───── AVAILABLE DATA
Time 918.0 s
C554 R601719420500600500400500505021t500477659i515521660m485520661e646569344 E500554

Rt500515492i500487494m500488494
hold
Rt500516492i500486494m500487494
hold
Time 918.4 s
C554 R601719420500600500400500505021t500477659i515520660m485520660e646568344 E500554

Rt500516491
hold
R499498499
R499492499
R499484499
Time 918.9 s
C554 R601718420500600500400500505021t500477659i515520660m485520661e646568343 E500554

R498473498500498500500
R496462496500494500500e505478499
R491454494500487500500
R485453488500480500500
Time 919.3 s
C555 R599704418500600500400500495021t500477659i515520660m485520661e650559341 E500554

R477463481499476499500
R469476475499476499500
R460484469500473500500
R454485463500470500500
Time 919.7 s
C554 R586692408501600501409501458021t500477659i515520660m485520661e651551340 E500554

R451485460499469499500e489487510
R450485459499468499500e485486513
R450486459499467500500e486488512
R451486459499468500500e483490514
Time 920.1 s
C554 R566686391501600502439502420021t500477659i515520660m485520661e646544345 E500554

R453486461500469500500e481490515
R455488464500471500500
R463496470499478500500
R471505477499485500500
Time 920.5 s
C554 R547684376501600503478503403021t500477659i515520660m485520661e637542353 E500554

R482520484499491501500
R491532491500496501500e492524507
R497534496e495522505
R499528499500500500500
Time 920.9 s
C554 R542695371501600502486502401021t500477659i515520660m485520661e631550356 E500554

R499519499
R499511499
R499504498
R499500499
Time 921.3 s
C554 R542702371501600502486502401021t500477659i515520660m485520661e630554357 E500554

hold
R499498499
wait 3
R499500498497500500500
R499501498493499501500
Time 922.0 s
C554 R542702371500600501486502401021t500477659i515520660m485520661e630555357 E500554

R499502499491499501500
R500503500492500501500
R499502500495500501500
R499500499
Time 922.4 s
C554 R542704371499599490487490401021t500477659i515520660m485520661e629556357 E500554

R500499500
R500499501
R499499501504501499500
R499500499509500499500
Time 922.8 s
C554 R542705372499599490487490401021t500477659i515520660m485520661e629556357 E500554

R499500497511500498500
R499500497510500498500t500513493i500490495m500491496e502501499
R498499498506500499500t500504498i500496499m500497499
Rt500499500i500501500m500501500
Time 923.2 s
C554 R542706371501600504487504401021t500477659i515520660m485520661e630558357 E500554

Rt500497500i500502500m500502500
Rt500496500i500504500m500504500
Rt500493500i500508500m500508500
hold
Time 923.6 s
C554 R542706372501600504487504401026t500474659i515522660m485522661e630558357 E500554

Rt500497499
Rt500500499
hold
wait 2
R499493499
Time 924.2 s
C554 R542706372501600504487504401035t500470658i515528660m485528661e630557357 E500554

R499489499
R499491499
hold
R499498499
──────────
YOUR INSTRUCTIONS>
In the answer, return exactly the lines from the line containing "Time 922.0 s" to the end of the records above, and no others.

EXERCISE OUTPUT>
Time 922.0 s
C554 R542702371500600501486502401021t500477659i515520660m485520661e630555357 E500554

R499502499491499501500
R500503500492500501500
R499502500495500501500
R499500499
Time 922.4 s
C554 R542704371499599490487490401021t500477659i515520660m485520661e629556357 E500554

R500499500
R500499501
R499499501504501499500
R499500499509500499500
Time 922.8 s
C554 R542705372499599490487490401021t500477659i515520660m485520661e629556357 E500554

R499500497511500498500
R499500497510500498500t500513493i500490495m500491496e502501499
R498499498506500499500t500504498i500496499m500497499
Rt500499500i500501500m500501500
Time 923.2 s
C554 R542706371501600504487504401021t500477659i515520660m485520661e630558357 E500554

Rt500497500i500502500m500502500
Rt500496500i500504500m500504500
Rt500493500i500508500m500508500
hold
Time 923.6 s
C554 R542706372501600504487504401026t500474659i515522660m485522661e630558357 E500554

Rt500497499
Rt500500499
hold
wait 2
R499493499
Time 924.2 s
C554 R542706372501600504487504401035t500470658i515528660m485528661e630557357 E500554

R499489499
R499491499
hold
R499498499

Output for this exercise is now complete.